Ainda segundo a prefeitura, cerca de duzentas famílias invadiram uma área de proteção ambiental. A reintegração de posse foi autorizada, mas por conta da pandemia, a retirada das famílias ainda não foi realizada.

O prédio da Prefeitura e da Secretaria Municipal de Saúde foram pichados com ameaças - Divulgação/Prefeitura de Campo Magro - Divulgação/Prefeitura de Campo Magro
O prédio da Prefeitura e da Secretaria Municipal de Saúde foram pichados com ameaças
Imagem: Divulgação/Prefeitura de Campo Magro

"No nosso cadastro tem 500 famílias, mas muitas não vivem lá e, inclusive, algumas pessoas tentam vender os terrenos para se aproveitar da situação", diz o prefeito.

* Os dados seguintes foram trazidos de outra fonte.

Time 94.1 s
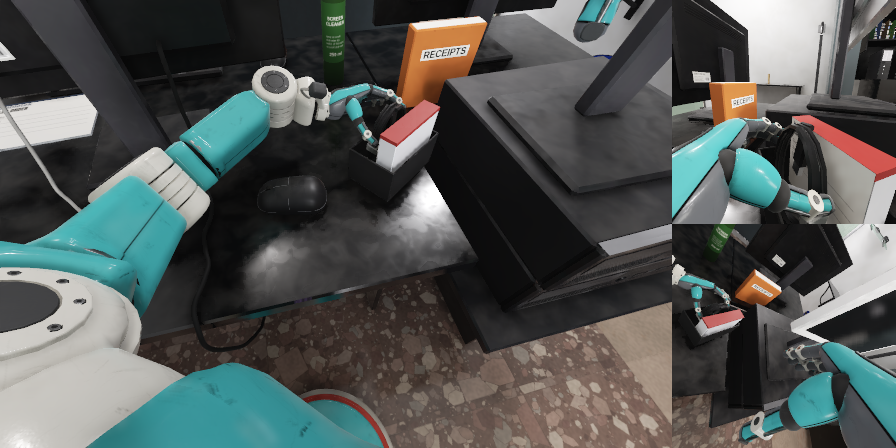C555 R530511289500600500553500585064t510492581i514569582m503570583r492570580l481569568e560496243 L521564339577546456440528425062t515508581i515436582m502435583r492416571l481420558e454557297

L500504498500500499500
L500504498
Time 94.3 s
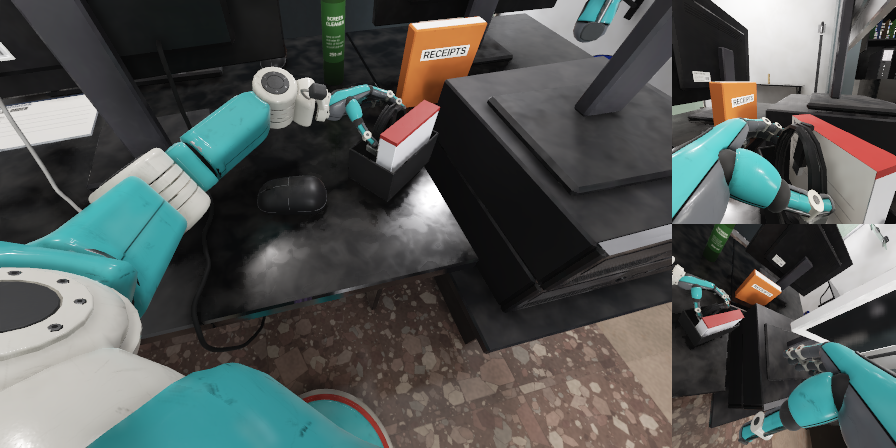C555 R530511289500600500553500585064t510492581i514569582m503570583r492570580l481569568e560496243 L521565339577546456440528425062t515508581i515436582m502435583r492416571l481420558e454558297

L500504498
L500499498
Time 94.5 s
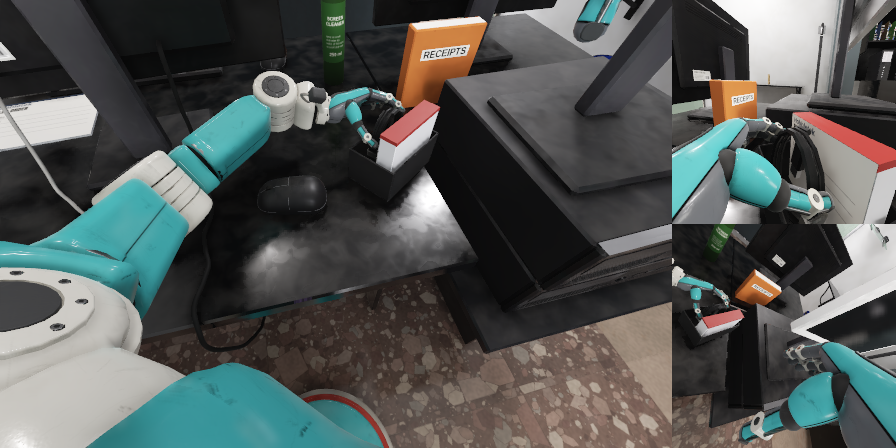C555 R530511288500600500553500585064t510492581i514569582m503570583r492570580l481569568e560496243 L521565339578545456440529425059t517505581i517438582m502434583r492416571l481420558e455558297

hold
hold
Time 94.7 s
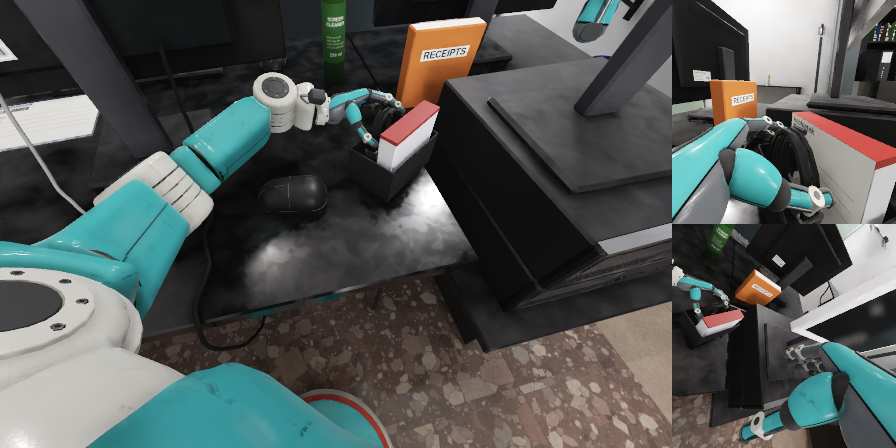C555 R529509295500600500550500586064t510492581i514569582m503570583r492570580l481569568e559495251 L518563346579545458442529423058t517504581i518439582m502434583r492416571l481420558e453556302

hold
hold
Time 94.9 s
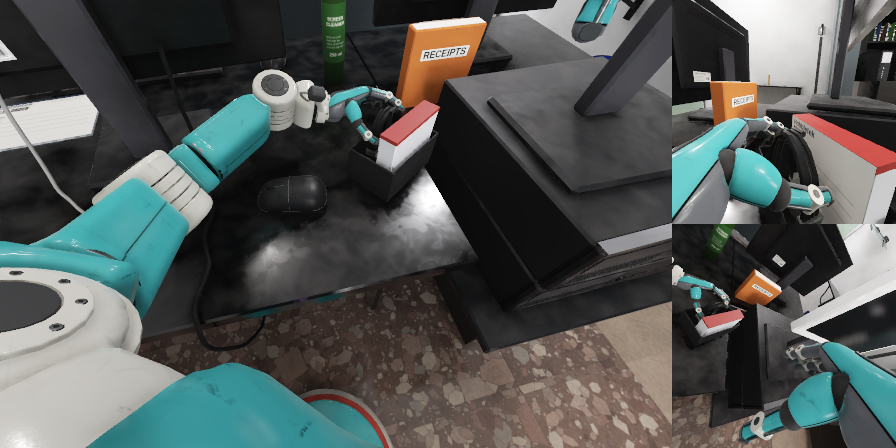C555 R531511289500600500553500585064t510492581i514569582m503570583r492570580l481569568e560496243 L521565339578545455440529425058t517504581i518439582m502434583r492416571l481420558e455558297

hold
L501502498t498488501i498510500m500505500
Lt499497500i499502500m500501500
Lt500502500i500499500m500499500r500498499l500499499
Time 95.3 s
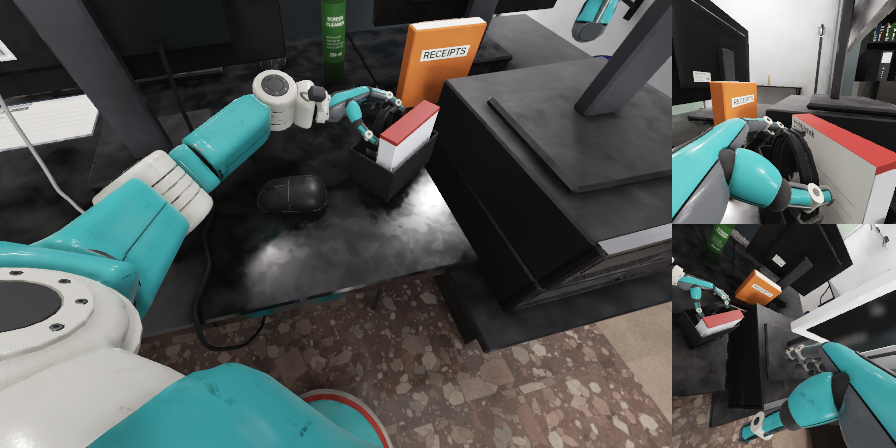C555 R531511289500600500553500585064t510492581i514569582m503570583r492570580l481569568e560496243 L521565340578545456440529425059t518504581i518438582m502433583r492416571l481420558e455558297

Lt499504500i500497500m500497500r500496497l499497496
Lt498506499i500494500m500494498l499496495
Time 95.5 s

Três ônibus que foram destruídos pelas chamas eram usados para fazer o transporte de 89 crianças com deficiência, que são atendidas pela APAE da cidade.

Os demais veículos eram utilizados pelas secretarias de saúde, obras, agricultura e defesa social. "O incêndio poderia ser ainda maior, já que o fogo não conseguiu se alastrar. Em um ônibus para cadeirantes, por exemplo, o fogo não se propagou, já que ele é adaptado e não tem tanto material inflamável. O prejuízo estimado é de R$ 7 milhões. É muita coisa para uma cidade pequena".

Além da destruição dos veículos, o prédio da Prefeitura e da Secretaria Municipal de Saúde também foram pichados com ameaças durante a madrugada.

O delegado da Polícia Civil do Paraná Cassiano Aufiero afirma que as investigações já começaram. "Acompanhamos o caso desde a madrugada e já acionamos a Criminalística e o Instituto de Identificação. Já foram coletadas várias evidências, que serão confrontadas com alguns dados que possuímos. Tudo levar a crer que se trata de uma retaliação por causa de uma ação policial na madrugada anterior, contendo inclusive ameaças aos órgãos públicos".

Até agora, nenhum suspeito foi identificado.

Mesmo com os estragos, a administração municipal afirma que o transporte de passageiros está mantido, com outros veículos adaptados.